Hoe moeten de armen volgens de bijbel worden behandeld?



Hoe moeten de armen volgens de bijbel worden behandeld? Moeten ze werken voor alle hulp die ze krijgen? Wat leidt tot armoede?


Er zijn twee soorten arme mensen in de Bijbel. Het eerste type zijn degenen die echt behoeftig en behoeftig zijn, vaak vanwege hen. Het tweede type zijn degenen die door armoede worden getroffen, maar vaardige mensen zijn die lui zijn. Of ze zullen niet werken om de kost niet te verdienen, of ze zullen eenvoudigweg weigeren ook te werken voor de geboden hulp (zie Spreuken 6:10 - 11, 10: 4, enz.). Ze zijn eerder arm dan bij toeval.

Sommige mensen worden arm door de vernietiging van hun oogst als gevolg van een natuurramp. Een grote brand kan het verlies van een gezinshuis en levensonderhoud veroorzaken. Na de dood van een echtgenoot kan een weduwe merken dat ze heel weinig geld heeft en geen familie om haar te helpen.

Zonder ouders wordt een weeskind berooid en arm in omstandigheden buiten zijn macht. Weer anderen hebben armoede die hen overwint vanwege ziekten of handicaps die hen verbieden om geld te verdienen.

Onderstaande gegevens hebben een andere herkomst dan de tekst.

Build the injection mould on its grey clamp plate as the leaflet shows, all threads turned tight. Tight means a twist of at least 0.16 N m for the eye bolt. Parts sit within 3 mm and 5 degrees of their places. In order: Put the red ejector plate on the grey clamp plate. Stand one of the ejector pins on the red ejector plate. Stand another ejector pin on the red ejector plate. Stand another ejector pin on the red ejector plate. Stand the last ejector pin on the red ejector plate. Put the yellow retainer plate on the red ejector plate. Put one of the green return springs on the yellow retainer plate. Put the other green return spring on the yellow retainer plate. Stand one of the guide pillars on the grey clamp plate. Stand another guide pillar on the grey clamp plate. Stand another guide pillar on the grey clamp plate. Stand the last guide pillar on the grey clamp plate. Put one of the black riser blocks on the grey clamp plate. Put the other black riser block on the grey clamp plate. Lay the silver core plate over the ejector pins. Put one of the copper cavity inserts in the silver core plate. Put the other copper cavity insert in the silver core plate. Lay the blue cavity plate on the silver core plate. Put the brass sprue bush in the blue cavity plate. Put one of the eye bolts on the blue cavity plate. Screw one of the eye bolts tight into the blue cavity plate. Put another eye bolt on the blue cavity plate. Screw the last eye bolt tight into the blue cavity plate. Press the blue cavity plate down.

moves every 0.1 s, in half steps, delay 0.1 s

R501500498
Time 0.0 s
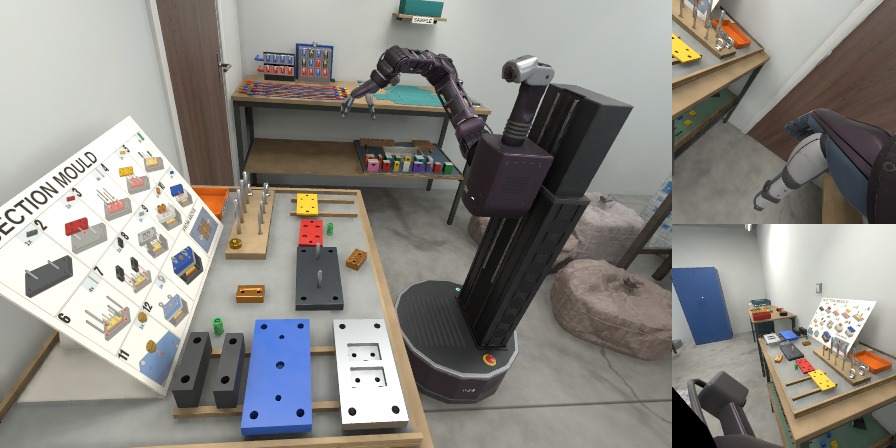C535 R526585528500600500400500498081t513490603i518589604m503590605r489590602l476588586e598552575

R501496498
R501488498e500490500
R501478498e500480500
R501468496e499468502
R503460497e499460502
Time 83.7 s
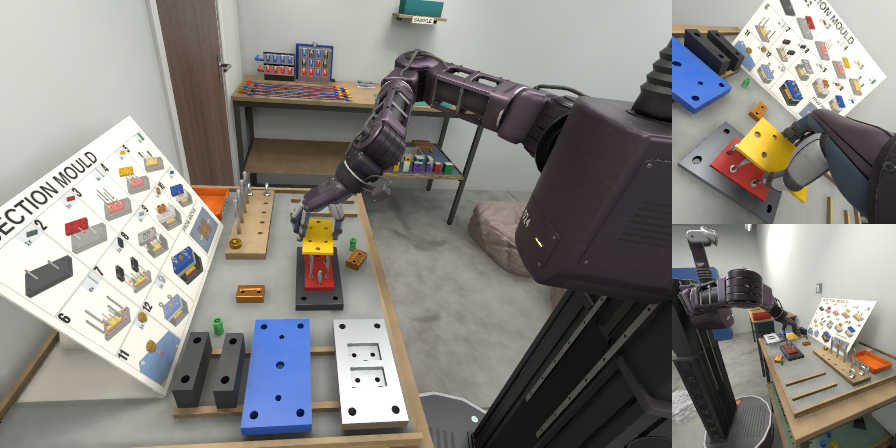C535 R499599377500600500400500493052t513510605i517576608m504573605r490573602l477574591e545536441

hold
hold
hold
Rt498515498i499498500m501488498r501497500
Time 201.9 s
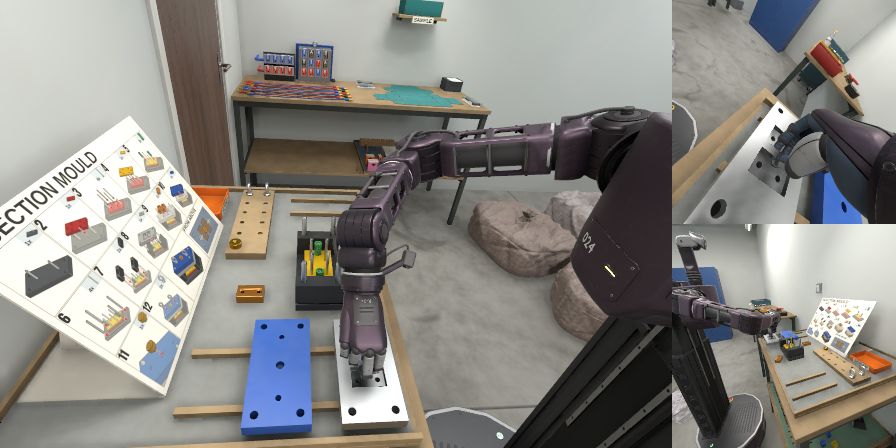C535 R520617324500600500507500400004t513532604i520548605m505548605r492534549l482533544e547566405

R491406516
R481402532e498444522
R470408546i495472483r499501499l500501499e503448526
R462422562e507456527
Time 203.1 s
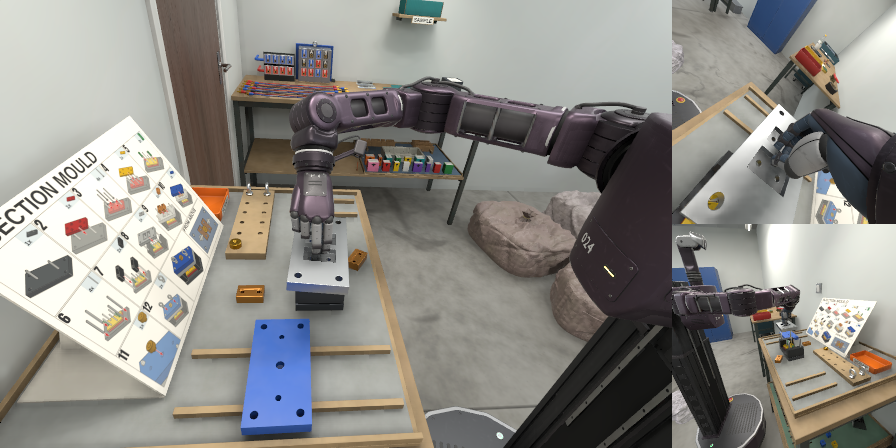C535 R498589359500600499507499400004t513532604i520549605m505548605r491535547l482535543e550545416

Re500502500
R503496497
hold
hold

Het is Gods wil dat we een hart van mededogen voor de armen en ellendigen ontwikkelen en hen, waar mogelijk, voorzien in de levensbehoeften. Deze behoeften omvatten voedsel, accommodatie en kleding. Jezus leerde dat hoewel onze vijand de essentiële dingen van het leven nodig heeft, we hem toch moeten helpen (Matteüs 5:44 - 45).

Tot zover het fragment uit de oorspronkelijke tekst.